Theoretical study of the photochemical isomerization process of perfluoroaryltetrahedrane to perfluoroarylcyclobutadiene mediated by 9,10-dicyanoanthracene

The photoisomerization process between tetrahedrane (THD) and cyclobutadiene (CBD) has attracted tremendous attention during the past two decades due to its potential application toward designing new materials. Recently, an experimental study found that perfluoroaryl-substituted tetrahedrane could isomerize to its cyclobutadiene derivative under irradiation > 420 nm. In this paper, the detailed mechanism of this photoisomerization process will be investigated using density functional theory and time-dependent density functional theory. These results suggest that the chromophore 9,10-dicyanoanthracene is first activated under light irradiation, and then, electron transfer occurs from perfluoroaryltetrahedrane to the chromophore to form its cation derivative. The electron transfer process has been theoretically confirmed by the location of the crossing point between two excited states of the perfluoroaryltetrahedrane and 9,10-dicyanoanthracene complex in which the higher excited state can be denoted as the local excitation of 9,10-dicyanoanthracene and the lower excited state is characterized as the charge transfer state.

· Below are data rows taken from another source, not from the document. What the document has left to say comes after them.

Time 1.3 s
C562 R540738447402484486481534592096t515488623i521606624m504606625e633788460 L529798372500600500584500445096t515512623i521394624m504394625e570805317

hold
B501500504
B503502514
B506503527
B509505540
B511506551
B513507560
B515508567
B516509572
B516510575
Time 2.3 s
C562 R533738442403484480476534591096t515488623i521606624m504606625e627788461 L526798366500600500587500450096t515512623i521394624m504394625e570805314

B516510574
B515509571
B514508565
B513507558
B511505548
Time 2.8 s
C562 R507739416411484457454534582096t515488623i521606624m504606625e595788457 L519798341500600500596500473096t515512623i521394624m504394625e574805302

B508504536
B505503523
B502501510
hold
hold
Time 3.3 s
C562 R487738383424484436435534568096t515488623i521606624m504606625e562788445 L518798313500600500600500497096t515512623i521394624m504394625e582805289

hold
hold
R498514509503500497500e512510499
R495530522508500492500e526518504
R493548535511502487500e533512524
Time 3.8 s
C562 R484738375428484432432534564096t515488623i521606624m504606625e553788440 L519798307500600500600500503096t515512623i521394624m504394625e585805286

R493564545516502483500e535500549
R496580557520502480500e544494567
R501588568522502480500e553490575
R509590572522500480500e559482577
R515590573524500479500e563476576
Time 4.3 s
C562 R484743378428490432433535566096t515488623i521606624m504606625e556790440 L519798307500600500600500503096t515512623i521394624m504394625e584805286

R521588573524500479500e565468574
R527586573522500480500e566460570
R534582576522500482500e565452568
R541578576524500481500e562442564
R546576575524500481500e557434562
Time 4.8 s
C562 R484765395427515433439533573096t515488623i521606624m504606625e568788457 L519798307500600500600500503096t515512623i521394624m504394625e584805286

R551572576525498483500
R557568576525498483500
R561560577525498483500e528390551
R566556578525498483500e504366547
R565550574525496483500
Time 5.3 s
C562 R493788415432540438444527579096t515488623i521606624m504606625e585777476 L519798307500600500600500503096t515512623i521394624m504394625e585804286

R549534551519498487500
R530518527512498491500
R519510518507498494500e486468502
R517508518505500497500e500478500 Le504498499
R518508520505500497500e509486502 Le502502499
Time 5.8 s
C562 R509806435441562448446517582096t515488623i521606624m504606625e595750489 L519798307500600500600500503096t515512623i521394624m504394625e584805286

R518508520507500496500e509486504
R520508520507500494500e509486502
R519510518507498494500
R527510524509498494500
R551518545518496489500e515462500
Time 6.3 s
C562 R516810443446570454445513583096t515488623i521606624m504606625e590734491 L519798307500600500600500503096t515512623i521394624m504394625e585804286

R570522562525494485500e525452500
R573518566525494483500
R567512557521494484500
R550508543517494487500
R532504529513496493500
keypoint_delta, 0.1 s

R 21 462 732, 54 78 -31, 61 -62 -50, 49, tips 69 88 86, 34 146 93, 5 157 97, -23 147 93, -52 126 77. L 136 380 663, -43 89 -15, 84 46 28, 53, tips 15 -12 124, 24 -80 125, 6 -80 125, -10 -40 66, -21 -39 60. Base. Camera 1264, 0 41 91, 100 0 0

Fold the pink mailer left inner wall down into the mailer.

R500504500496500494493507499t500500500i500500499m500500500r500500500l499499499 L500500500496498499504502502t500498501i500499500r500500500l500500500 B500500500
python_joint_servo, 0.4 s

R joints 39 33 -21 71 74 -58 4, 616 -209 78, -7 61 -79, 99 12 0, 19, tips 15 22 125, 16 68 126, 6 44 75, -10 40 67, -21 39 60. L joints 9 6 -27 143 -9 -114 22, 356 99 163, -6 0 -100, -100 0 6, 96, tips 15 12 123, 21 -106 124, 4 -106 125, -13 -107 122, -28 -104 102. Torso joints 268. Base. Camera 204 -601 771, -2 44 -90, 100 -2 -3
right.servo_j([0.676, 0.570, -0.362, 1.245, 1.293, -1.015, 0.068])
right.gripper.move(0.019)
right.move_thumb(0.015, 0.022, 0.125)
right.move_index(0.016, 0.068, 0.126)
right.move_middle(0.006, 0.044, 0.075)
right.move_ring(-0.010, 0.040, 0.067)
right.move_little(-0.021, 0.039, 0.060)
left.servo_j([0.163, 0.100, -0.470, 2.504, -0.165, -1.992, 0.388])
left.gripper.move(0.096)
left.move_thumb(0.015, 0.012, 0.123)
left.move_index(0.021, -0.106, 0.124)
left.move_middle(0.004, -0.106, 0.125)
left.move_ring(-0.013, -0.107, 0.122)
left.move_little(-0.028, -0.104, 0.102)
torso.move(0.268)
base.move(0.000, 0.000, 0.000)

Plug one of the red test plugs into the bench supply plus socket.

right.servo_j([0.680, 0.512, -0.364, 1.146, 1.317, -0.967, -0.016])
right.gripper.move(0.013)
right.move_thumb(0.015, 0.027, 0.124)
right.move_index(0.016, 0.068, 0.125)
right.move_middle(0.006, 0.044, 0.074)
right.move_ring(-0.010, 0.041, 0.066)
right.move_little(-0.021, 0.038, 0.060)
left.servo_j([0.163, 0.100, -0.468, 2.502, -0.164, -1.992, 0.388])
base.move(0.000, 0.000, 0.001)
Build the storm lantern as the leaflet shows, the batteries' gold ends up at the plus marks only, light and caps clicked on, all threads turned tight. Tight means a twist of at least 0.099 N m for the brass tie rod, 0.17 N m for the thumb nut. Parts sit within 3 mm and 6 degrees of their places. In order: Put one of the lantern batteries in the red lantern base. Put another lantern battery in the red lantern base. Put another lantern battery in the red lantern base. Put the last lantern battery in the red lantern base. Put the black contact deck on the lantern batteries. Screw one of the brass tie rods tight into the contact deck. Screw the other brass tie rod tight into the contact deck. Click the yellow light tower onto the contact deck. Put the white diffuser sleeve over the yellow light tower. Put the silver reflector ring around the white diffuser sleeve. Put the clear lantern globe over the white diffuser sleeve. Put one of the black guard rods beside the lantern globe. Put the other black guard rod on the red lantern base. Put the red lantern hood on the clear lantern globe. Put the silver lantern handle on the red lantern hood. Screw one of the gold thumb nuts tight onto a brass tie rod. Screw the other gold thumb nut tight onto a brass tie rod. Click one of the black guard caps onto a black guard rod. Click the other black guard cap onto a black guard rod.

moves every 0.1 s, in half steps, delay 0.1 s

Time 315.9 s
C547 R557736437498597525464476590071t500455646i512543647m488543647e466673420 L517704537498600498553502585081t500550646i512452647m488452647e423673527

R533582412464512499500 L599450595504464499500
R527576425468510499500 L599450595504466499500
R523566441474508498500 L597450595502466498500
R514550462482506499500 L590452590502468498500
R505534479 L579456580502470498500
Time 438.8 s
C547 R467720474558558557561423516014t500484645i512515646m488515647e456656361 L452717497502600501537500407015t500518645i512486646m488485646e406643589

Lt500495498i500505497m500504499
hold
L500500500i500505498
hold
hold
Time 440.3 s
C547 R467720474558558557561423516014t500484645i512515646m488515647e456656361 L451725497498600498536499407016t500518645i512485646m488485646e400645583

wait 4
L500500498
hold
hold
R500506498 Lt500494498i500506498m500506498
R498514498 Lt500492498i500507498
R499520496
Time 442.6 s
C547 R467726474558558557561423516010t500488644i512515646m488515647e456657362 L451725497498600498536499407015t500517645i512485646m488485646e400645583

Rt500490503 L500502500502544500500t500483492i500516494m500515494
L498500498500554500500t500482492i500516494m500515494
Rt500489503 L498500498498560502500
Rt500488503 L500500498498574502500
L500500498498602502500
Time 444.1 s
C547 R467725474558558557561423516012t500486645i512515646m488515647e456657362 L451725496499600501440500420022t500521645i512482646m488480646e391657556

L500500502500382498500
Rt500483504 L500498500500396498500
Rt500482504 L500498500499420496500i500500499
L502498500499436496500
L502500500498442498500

After that, the cation of perfluoroaryltetrahedrane can easily isomerize to the perfluoroarylcyclobutadiene cation with a barrier of 6.2 kcal/mol. After isomerization, the electron could transfer back from perfluoroarylcyclobutadiene to 9,10-dicyanoanthracene, and thus, 9,10-dicyanoanthracene can be considered as the photocatalyst of the isomerization process. The studied mechanism in this work could be helpful to reveal the nature of the isomerization process between THD and CBD and instructive for the design of new light control materials.